How people get to Main Street in Flushing to shop. Source: NYCDOT
How people get to Main Street in Flushing to shop. Source: NYCDOT

After DOT hit pause on the busway because of the small group of opponents, Streetsblog reached out to all 25 members of the Main Street busway’s Community Advisory Board, or CAB — which DOT created for each of the five busways to offer feedback, and are made up of local stakeholders, electeds, business improvement districts, and other local business and organizations — and found that only a small percentage are actively opposed.

Only four members reached by Streetsblog are opposed: Council Member Peter Koo, the Flushing BID, Gu Xiang Printing, and the New World Mall. Each claims the busway will hurt local businesses’ bottom lines by preventing shoppers from being able to park nearby.

Supporters include the Straphangers Campaign, Transportation Alternatives, Riders Alliance, Flushing Chamber of Commerce, Flushing Assembly Member Ron Kim and Flushing State Senators John Liu. Senator Toby Ann Stavisky neither fully opposed nor supported the busway, telling Streetsblog that Queens “need(s) a borough-wide bus redesign plan” but that DOT should listen to locals’ concerns. 

(A handful of members of the CAB did not respond to requests for comment or said they have no opinion on the busway, including the local community board, Korean Community Services, Chinese Planning Council, MetroPlus Health, the Asian American Federation, and the Flushing Library.)

It’s unclear how seriously involved the advisory board members are: One board member, the Flushing real-estate company F&T Group, said it had no idea it was even named to the board — let alone had any information about the busway.

“As far as we aware, we are not on the CAB Board. Also, none of our team members were approached by the city about the plan,” an F&T rep told Streetsblog last month.

A DOT spokesman said that the real-estate group was invited to be on the board at the behest of the Flushing BID, which opposes the busway. The DOT said it made the same allowance for the Flushing Chamber of Commerce, which supports the busway.

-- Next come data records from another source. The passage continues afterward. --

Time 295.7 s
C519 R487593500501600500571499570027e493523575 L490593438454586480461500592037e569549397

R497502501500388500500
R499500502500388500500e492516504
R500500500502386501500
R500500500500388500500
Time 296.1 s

Koo should take a ride on the bus to see for himself how desperately it is needed, and how much his constituents would benefit from faster bus speeds, Assembly Member Kim told Streetsblog.

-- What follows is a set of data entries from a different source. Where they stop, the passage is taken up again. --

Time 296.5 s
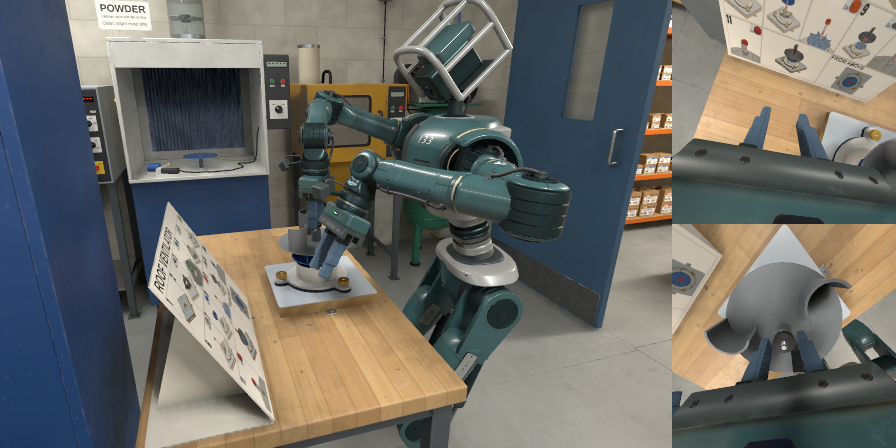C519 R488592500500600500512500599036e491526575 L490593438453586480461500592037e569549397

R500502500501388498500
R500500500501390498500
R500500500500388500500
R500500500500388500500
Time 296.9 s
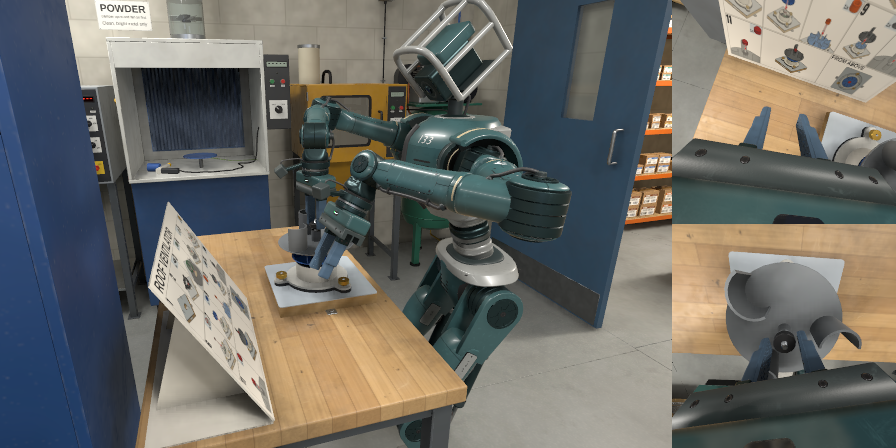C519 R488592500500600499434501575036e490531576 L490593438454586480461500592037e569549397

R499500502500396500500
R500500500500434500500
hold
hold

“We’re trying to invite him to take a bus ride with us, for him to experience what it’s like for working families and immigrants everyday that go in and out of our downtown community,” said Kim. “And hopefully open up his eyes as to why it’s important to do everything we can to help our public transit users and convert people out of driving cars.”

Koo’s office did not respond to a request for comment. Many Flushing insiders believe he does not even live in the district.

Of the five promised busways, only the one on Jay Street in Downtown Brooklyn has begun. Another busway is set to start on 181st Street in Washington Heights this November.